Here Margaret Calderwood paused, seemingly in bitter thought, but resumed:

 

'He and a party of his boon companions, named by themselves the "Devil's Club", were in the habit of practising all kinds of unholy pranks in the country. They had midnight carousings on the tombstones in the village graveyard; they carried away helpless old men and children, whom they tortured by making believe to bury them alive; they raised the dead and placed them sitting round the tombstones at a mock feast. On one occasion there was a very sad funeral from the village. The corpse was carried into the church, and prayers were read over the coffin, the chief mourner, the aged father of the dead man, standing weeping by. In the midst of this solemn scene the organ suddenly pealed forth a profane tune, and a number of voices shouted a drinking chorus. A groan of execration burst from the crowd, the clergyman turned pale and closed his book, and the old man, the father of the dead, climbed the altar steps, and, raising his arms above his head, uttered a terrible curse. He cursed Lewis Hurly to all eternity, he cursed the organ he played, that it might be dumb henceforth, except under the fingers that had now profaned it, which, he prayed, might be forced to labour upon it till they stiffened in death.
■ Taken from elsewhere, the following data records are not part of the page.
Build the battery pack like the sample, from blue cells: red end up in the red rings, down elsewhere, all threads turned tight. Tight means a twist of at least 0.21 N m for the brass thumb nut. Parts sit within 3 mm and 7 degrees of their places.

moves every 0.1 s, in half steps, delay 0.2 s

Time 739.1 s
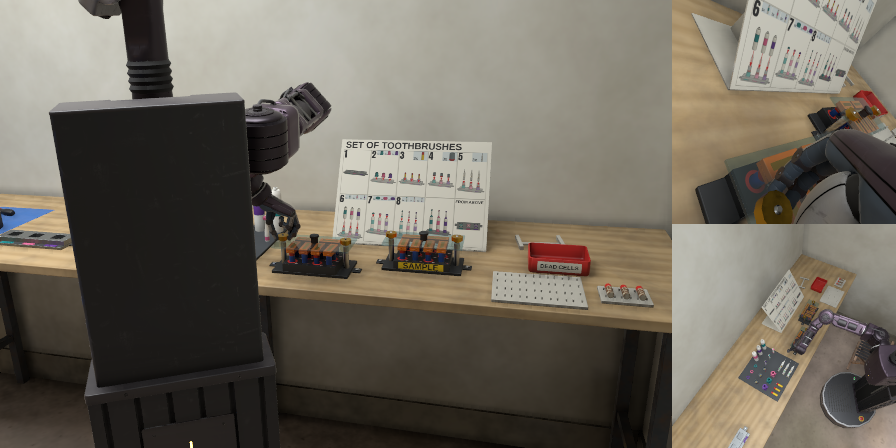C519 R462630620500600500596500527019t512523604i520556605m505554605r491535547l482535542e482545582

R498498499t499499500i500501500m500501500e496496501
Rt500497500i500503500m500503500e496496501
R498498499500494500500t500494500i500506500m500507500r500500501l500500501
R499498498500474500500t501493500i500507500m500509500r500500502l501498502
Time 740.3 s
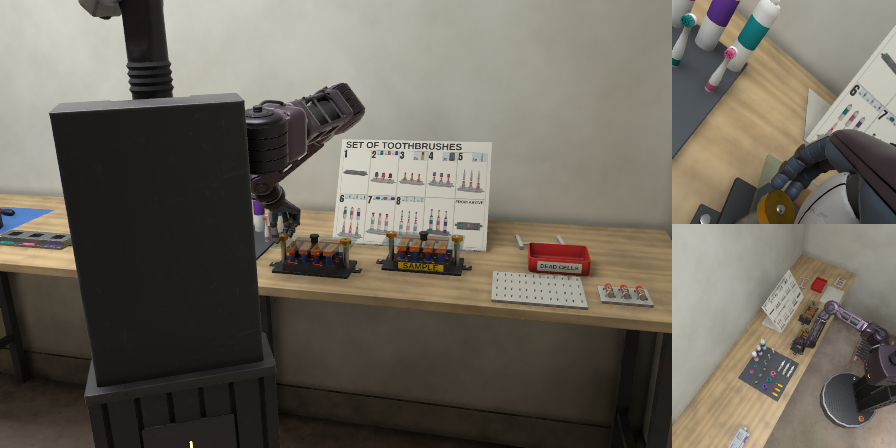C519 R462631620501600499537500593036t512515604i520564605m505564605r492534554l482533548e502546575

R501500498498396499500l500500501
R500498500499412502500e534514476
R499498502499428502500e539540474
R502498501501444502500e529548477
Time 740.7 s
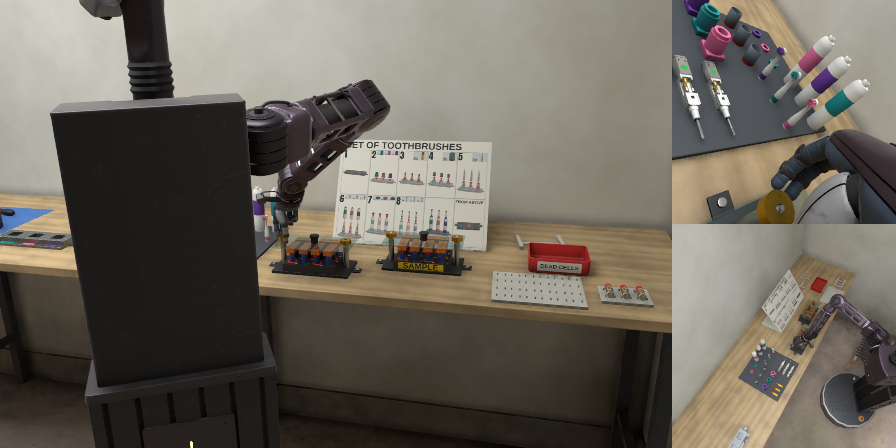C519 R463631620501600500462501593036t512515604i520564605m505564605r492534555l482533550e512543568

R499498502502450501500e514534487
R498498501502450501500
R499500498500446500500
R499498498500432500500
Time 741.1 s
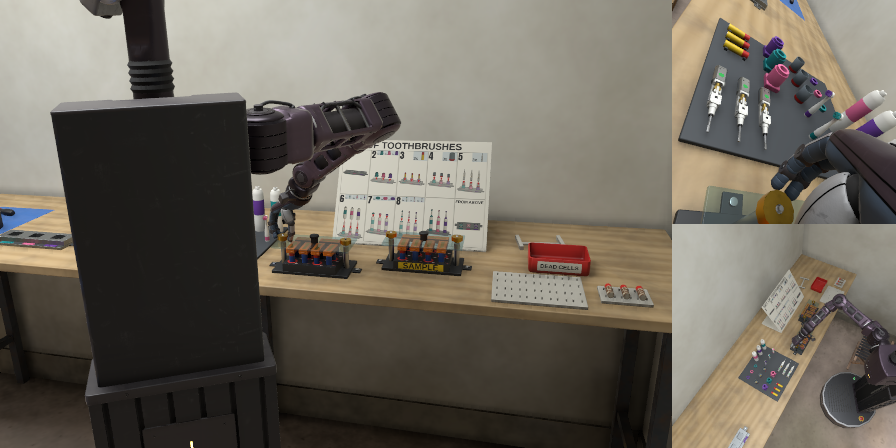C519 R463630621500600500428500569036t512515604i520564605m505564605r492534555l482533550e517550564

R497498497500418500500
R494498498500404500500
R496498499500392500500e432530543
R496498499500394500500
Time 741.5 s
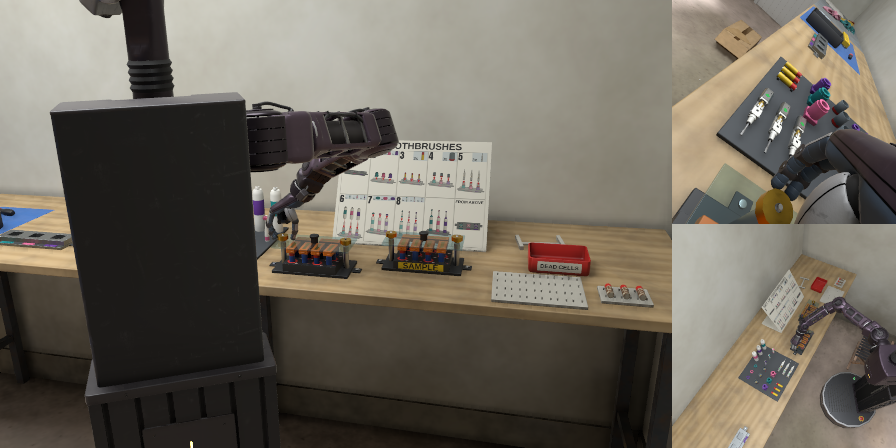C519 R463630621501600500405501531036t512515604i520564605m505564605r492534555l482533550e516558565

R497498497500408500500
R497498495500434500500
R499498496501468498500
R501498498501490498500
And the curse seemed to work, for the organ stood dumb in the church from that day, except when touched by Lewis Hurly.

 

'For a bravado he had the organ taken down and conveyed to his father's house, where he had it put up in the chamber where it now stands. It was also for a bravado that he played on it every day. But, by-and-by, the amount of time which he spent at it daily began to increase rapidly. We wondered long at this whim, as we called it, and his poor mother thanked God that he had set his heart upon an occupation which would keep him out of harm's way. I was the first to suspect that it was not his own will that kept him hammering at the organ so many laborious hours, while his boon companions tried vainly to draw him away. He used to lock himself up in the room with the organ, but one day I hid myself among the curtains, and saw him writhing on his seat, and heard him groaning as he strove to wrench his hands from the keys, to which they flew back like a needle to a magnet. It was soon plainly to be seen that he was an involuntary slave to the organ; but whether through a madness that had grown within himself, or by some supernatural doom, having its cause in the old man's curse, we did not dare to say. By-and-by there came a time when we were wakened out of our sleep at nights by the rolling of the organ. He wrought now night and day. Food and rest were denied him. His face got haggard, his beard grew long, his eyes started from their sockets. His body became wasted, and his cramped fingers like the claws of a bird. He groaned piteously as he stooped over his cruel toil. All save his mother and I were afraid to go near him. She, poor, tender woman, tried to put wine and food between his lips, while the tortured fingers crawled over the keys; but he only gnashed his teeth at her with curses, and she retreated from him in terror, to pray. At last, one dreadful hour, we found him a ghastly corpse on the ground before the organ.